Collection

The Man in the Mirror

Solutions Journalism Network

In response to the high incidence and increased visibility of sexual harassment and assault against women, programs have been initiated targeted at men with the goal of dismantling dangerous ideas of gender roles, sexuality, and consent. These programs are intervening in men’s lives at a variety of times—from adolescents who are just forming ideas of gender and sexuality to married couples caught in a cycle of violence. The programs examined in these collections have created effective avenues for education, often peer-to-peer, in regards to consent, sexual harassment, and sexual assault as well as therapy for those that are perpetrators of intimate partner violence. 
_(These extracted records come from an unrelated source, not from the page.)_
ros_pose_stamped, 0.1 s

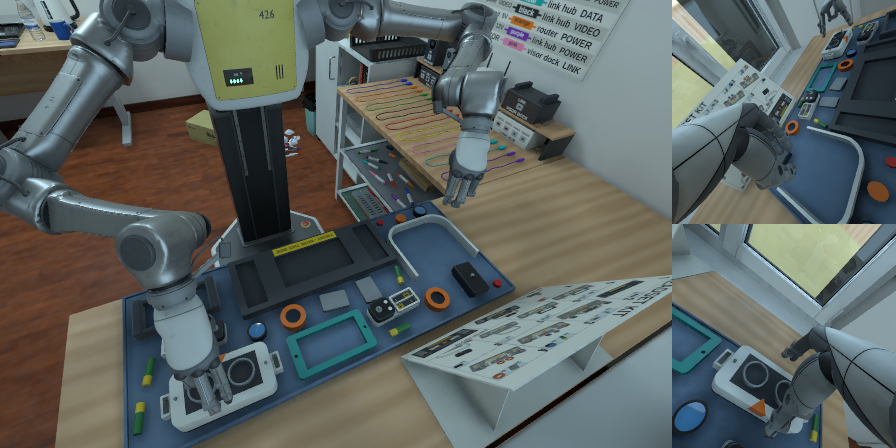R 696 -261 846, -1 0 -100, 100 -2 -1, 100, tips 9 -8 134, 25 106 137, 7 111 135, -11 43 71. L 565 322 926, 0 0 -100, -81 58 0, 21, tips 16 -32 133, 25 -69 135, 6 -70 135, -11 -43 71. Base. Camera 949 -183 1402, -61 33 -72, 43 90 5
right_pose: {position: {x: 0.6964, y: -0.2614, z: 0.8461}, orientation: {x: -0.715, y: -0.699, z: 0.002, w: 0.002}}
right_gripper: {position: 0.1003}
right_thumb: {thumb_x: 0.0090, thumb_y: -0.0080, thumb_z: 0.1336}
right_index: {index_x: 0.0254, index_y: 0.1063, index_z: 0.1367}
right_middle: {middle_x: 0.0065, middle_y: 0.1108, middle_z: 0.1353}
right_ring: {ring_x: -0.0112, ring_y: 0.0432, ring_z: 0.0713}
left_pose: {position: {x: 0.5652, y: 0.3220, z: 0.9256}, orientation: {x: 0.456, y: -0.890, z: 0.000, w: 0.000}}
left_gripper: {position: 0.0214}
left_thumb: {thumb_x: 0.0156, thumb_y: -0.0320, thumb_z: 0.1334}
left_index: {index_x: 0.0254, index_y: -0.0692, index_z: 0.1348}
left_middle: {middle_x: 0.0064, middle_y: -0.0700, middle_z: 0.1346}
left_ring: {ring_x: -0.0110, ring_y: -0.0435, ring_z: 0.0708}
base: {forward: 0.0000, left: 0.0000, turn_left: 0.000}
Begun in 2015, the Talk Project collaborates with Los Angeles area high schools to have a peer educator teach students about consent—how it must be actively stated rather than implied and how it can be revoked at any time. Peer educators use skits and current events to connect with their audience, and demonstrate how received ideas and myths about masculinity and femininity can be harmful. In the three year since its inception, the Talk Project has engaged 3,000 teens in this critical conversation. In Boston a class teaching teenagers ‘porn literacy’ has held facilitated group conversations about how they are interpreting what they are seeing as they form their own thoughts about gender roles, intimacy, and consent. In this way, the conversations intervene against ideas communicated to male adolescents by some pornography about the primacy of male pleasure, dominance, and non-consensual aggression. The group One In Four educates male college students about consent, how to create a safe environment, and how to intervene if they observe an unsafe situation. A similar education is provided by No Means No, an organization founded by an artist and sexual violence survivor who was shocked to action by the rates of sexual violence in Kenya. In addition to education—including self-defense—for girls, No Means No provides education for boys regarding received ideas about gender, peer pressure, and bystander intervention.